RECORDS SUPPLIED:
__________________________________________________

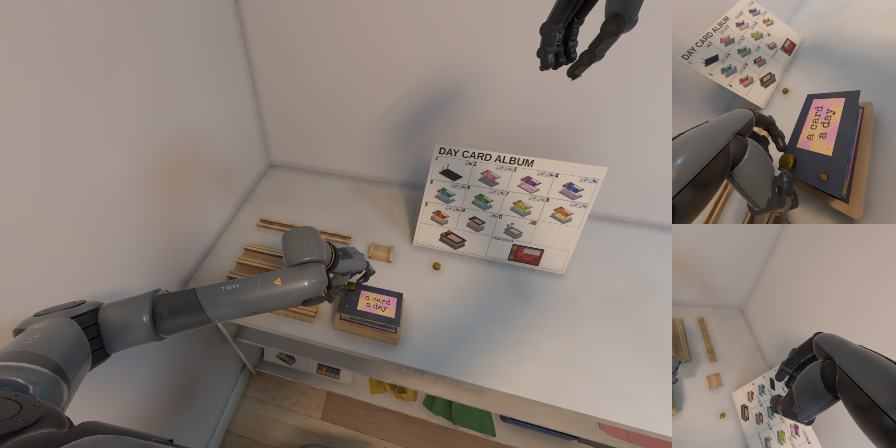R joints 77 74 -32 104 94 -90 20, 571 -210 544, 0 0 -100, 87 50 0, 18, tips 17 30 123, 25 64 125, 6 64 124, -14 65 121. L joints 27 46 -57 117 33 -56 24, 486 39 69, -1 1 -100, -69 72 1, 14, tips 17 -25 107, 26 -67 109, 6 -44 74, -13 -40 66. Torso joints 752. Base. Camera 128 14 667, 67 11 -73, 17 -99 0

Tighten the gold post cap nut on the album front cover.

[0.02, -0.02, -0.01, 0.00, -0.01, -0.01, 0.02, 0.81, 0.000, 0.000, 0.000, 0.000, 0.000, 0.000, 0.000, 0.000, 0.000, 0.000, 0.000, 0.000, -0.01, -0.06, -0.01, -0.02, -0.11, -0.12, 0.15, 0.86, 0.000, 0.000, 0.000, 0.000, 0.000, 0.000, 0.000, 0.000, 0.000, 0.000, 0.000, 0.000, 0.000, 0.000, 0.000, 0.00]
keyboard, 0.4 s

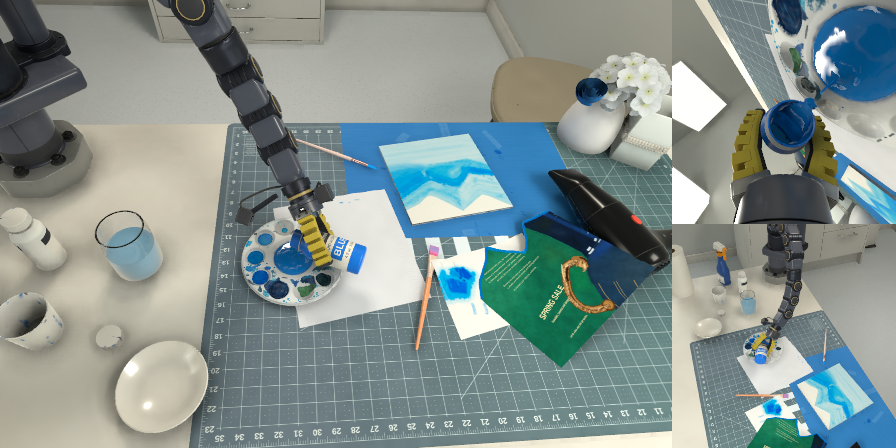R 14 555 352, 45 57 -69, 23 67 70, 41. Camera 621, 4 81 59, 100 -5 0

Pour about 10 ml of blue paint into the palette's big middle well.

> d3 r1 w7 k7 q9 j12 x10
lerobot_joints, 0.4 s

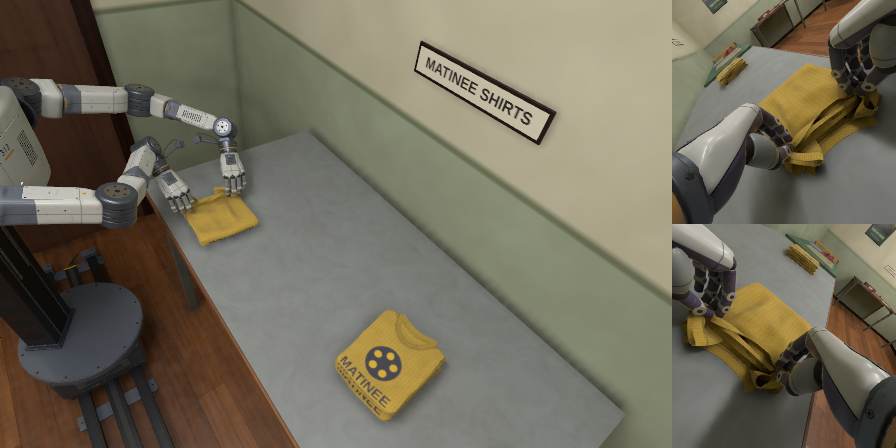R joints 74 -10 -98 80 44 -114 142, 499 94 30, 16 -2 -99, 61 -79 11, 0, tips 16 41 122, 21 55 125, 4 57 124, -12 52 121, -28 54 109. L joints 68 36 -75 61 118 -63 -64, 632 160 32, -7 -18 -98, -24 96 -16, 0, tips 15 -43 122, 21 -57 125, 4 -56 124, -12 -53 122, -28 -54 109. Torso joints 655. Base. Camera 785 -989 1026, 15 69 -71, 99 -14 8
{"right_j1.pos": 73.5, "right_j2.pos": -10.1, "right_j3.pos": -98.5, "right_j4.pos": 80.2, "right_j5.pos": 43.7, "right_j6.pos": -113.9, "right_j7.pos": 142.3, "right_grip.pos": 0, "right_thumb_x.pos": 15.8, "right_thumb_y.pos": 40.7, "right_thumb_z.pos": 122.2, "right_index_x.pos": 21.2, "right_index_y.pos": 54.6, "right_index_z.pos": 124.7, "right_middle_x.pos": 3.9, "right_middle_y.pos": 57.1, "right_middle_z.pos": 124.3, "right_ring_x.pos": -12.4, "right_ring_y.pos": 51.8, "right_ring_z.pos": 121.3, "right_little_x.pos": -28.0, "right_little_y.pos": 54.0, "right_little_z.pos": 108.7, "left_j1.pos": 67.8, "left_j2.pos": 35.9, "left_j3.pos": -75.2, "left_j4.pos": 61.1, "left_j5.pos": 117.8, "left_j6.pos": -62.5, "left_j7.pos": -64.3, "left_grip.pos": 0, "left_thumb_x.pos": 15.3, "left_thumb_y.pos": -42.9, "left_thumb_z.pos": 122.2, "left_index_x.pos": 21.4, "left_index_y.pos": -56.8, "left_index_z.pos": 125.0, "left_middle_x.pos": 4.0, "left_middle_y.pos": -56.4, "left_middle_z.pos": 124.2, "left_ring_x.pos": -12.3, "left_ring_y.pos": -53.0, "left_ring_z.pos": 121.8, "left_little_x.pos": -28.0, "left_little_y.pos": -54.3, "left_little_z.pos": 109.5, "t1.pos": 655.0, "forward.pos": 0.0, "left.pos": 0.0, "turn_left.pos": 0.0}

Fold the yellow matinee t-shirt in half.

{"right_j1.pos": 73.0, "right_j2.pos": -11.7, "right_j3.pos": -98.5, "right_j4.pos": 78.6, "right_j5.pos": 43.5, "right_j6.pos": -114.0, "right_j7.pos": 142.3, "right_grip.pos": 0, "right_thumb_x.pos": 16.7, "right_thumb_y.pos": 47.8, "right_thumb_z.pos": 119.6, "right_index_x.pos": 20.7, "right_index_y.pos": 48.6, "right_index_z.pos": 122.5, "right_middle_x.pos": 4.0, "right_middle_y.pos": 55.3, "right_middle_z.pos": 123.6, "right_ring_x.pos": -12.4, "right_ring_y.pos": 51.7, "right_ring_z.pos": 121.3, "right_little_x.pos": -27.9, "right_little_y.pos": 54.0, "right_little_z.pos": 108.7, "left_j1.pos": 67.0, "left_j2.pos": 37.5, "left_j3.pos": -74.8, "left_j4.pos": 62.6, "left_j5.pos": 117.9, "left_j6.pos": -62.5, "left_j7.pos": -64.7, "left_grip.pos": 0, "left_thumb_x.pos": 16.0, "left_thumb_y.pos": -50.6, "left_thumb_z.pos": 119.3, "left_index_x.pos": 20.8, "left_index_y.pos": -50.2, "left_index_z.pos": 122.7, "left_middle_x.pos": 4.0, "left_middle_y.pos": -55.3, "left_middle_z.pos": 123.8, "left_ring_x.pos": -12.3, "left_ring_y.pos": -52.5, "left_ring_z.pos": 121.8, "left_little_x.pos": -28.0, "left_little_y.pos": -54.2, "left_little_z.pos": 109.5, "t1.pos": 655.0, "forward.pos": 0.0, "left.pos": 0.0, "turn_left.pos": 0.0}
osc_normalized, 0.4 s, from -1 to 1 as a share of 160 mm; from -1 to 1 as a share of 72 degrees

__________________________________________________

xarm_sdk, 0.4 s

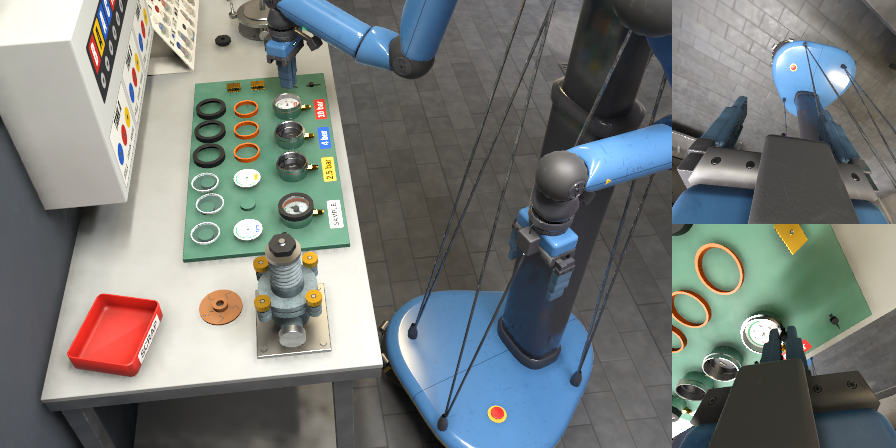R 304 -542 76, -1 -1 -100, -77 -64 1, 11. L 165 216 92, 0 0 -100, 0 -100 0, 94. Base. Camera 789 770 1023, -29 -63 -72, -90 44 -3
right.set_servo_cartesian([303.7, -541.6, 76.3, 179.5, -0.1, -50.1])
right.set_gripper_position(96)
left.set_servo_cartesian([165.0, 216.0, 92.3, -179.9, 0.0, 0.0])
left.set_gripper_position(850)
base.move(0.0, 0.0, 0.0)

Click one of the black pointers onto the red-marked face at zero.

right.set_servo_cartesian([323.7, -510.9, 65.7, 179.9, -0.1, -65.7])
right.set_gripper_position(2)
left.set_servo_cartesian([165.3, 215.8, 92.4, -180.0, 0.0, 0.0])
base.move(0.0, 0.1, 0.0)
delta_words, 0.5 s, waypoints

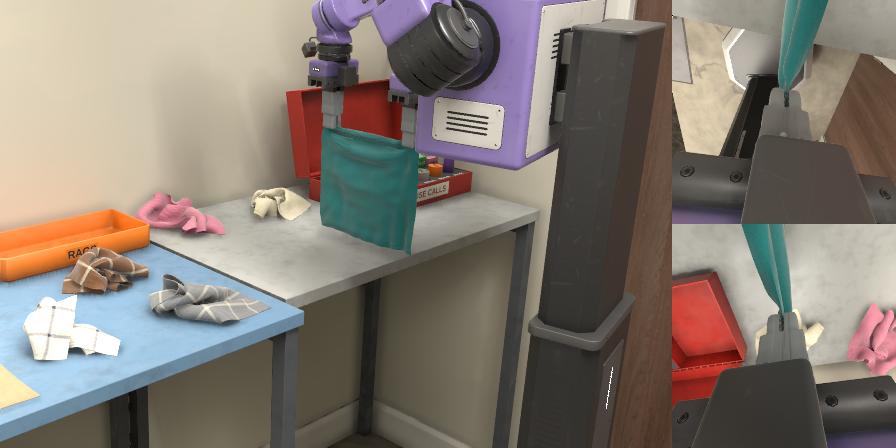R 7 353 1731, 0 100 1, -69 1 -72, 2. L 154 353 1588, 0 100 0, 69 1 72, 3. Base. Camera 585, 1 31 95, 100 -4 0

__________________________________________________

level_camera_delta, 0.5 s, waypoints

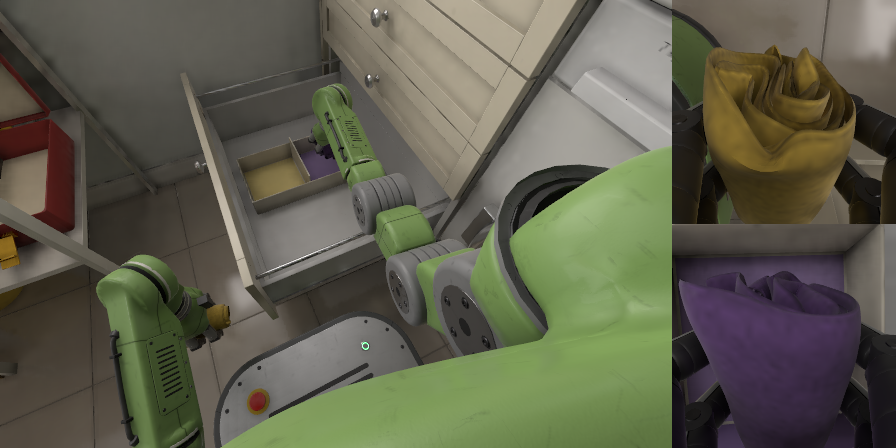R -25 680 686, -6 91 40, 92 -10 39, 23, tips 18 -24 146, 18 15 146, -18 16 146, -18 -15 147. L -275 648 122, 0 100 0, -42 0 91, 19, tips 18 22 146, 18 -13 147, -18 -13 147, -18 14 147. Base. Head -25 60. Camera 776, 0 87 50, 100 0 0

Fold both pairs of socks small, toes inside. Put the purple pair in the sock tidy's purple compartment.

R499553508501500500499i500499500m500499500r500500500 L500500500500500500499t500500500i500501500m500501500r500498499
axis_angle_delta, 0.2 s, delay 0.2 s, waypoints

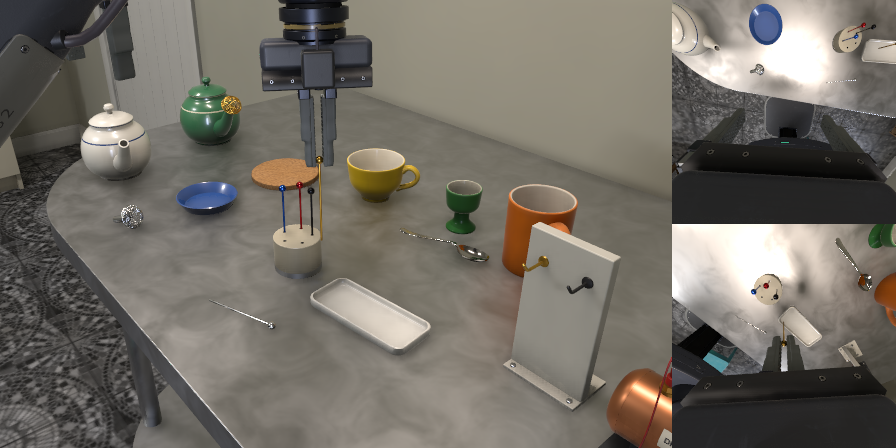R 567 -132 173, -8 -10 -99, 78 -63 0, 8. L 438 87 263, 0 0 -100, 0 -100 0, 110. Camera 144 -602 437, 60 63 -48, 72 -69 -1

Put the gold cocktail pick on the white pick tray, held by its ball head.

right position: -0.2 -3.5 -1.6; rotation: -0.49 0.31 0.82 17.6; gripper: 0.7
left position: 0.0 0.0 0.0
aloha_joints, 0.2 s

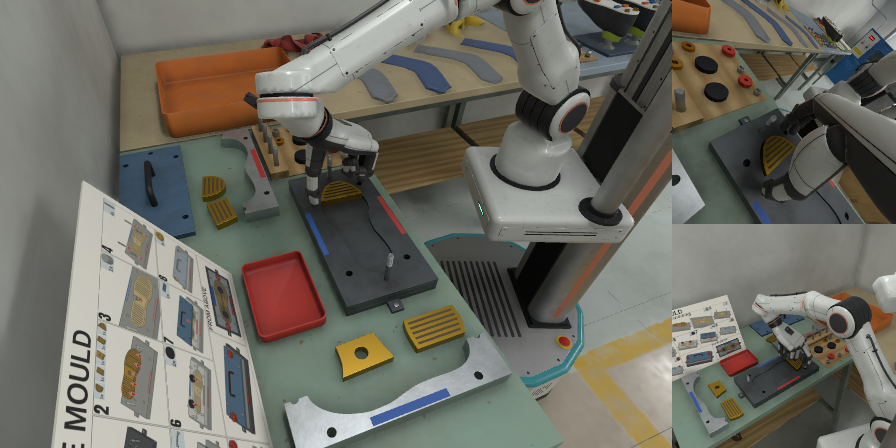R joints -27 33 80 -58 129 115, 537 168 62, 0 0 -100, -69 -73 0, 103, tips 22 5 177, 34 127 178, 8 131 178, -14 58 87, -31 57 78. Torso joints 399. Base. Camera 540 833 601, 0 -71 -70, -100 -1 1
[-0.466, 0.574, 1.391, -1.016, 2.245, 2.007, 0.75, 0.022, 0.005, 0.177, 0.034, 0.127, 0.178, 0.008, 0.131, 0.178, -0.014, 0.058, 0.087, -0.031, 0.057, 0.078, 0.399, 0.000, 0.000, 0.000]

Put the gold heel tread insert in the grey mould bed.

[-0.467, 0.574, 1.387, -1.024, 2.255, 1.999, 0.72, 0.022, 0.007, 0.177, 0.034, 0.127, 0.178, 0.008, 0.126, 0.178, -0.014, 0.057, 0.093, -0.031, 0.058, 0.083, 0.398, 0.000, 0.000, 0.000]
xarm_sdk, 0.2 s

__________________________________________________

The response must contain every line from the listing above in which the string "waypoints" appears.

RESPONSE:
delta_words, 0.5 s, waypoints
level_camera_delta, 0.5 s, waypoints
axis_angle_delta, 0.2 s, delay 0.2 s, waypoints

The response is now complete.